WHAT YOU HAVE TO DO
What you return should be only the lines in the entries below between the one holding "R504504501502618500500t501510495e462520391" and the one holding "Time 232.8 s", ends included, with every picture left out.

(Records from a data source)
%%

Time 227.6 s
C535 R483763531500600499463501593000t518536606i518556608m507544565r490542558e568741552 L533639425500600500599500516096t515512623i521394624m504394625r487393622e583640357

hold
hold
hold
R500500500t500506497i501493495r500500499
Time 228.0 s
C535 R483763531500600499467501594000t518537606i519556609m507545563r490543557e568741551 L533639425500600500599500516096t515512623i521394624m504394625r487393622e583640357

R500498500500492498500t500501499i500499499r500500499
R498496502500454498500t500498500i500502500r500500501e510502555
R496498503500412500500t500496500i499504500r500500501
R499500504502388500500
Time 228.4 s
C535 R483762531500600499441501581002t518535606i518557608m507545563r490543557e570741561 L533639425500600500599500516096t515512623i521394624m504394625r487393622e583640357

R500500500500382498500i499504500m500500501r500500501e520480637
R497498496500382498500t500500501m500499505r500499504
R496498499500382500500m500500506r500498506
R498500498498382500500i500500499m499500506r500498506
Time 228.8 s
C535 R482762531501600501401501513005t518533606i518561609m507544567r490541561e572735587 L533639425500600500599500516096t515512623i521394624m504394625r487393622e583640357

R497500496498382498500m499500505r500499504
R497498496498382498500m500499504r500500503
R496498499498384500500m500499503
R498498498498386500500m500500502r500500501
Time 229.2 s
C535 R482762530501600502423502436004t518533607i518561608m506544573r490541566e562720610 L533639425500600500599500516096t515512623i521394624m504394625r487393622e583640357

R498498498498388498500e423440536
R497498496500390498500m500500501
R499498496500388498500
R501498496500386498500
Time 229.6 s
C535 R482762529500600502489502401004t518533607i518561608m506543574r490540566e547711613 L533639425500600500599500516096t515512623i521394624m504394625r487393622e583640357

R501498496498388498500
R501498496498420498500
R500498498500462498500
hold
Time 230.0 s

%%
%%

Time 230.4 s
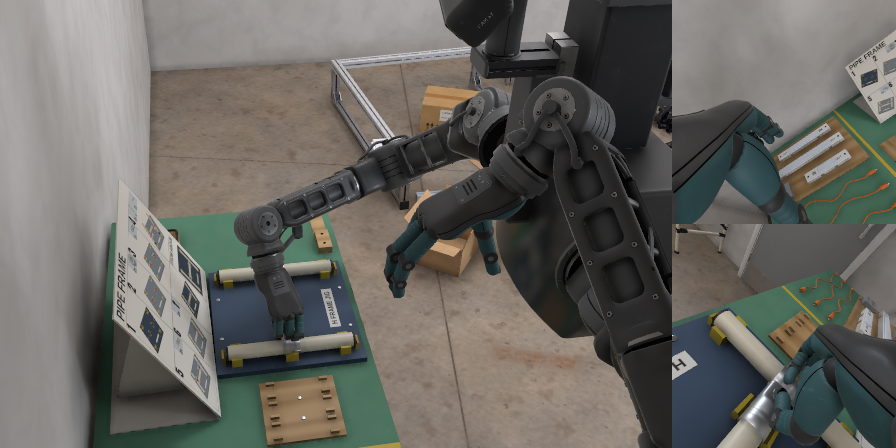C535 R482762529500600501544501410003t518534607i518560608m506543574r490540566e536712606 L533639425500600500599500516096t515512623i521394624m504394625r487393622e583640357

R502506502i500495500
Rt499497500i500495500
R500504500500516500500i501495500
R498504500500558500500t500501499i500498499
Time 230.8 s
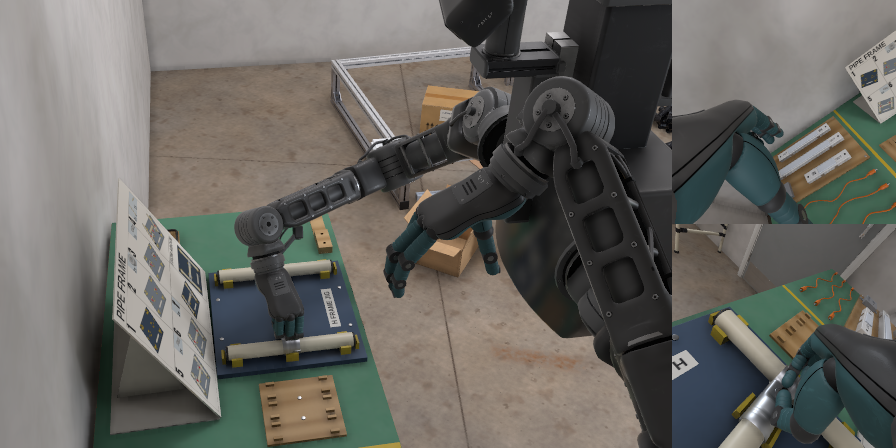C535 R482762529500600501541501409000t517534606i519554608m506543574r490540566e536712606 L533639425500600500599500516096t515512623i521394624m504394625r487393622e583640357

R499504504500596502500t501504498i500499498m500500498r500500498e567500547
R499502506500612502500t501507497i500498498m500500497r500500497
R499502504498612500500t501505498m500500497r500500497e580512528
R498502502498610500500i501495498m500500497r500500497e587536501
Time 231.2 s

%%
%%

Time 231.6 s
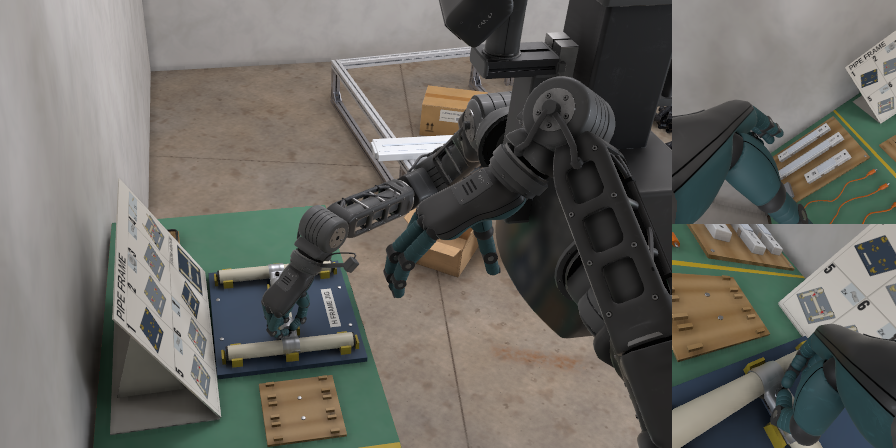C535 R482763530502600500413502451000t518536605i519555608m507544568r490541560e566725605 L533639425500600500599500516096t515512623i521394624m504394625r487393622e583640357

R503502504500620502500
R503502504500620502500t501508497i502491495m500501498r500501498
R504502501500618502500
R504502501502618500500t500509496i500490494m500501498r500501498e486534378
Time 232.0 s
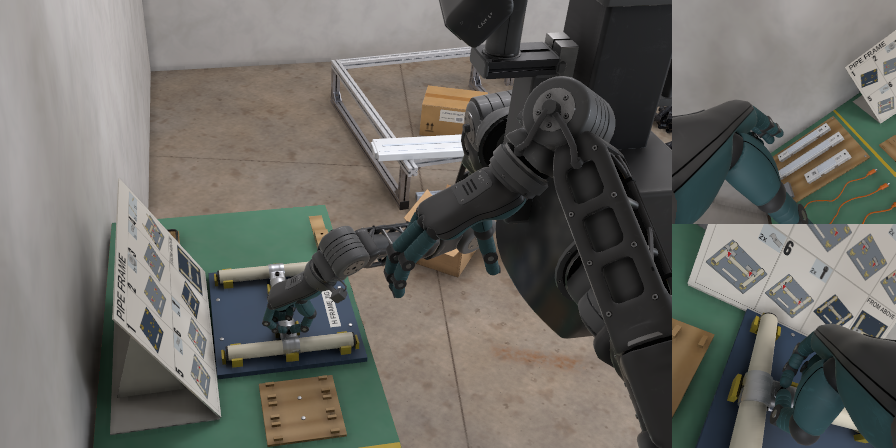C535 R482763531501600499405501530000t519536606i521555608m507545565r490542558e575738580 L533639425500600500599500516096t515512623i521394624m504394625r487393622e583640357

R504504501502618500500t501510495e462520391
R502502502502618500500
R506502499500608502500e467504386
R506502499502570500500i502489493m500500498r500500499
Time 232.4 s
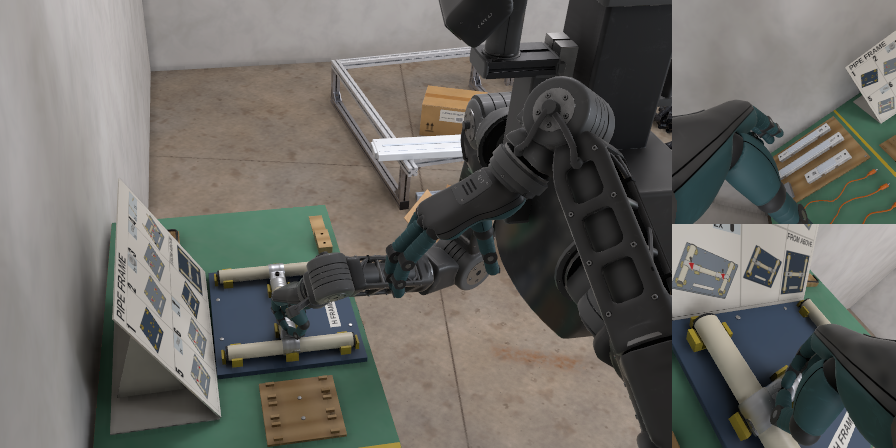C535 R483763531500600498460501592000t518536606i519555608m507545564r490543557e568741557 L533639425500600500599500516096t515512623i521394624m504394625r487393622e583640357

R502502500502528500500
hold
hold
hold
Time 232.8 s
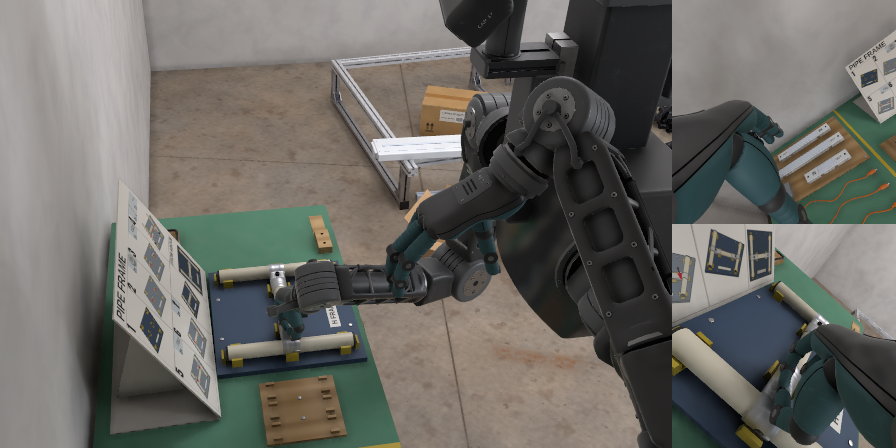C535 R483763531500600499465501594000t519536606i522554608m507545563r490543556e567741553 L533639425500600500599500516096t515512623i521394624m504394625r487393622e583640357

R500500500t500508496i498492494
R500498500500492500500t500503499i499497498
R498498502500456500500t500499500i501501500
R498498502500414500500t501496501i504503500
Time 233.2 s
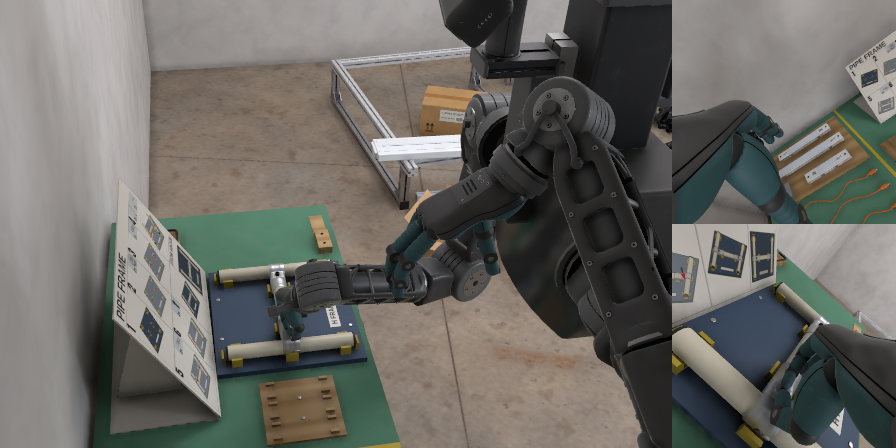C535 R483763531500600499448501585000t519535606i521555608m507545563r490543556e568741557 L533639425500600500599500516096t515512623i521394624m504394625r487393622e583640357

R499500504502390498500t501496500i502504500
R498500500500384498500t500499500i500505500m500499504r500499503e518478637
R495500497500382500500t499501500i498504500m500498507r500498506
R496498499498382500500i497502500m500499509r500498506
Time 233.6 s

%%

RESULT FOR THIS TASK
R504504501502618500500t501510495e462520391
R502502502502618500500
R506502499500608502500e467504386
R506502499502570500500i502489493m500500498r500500499
Time 232.4 s
C535 R483763531500600498460501592000t518536606i519555608m507545564r490543557e568741557 L533639425500600500599500516096t515512623i521394624m504394625r487393622e583640357

R502502500502528500500
hold
hold
hold
Time 232.8 s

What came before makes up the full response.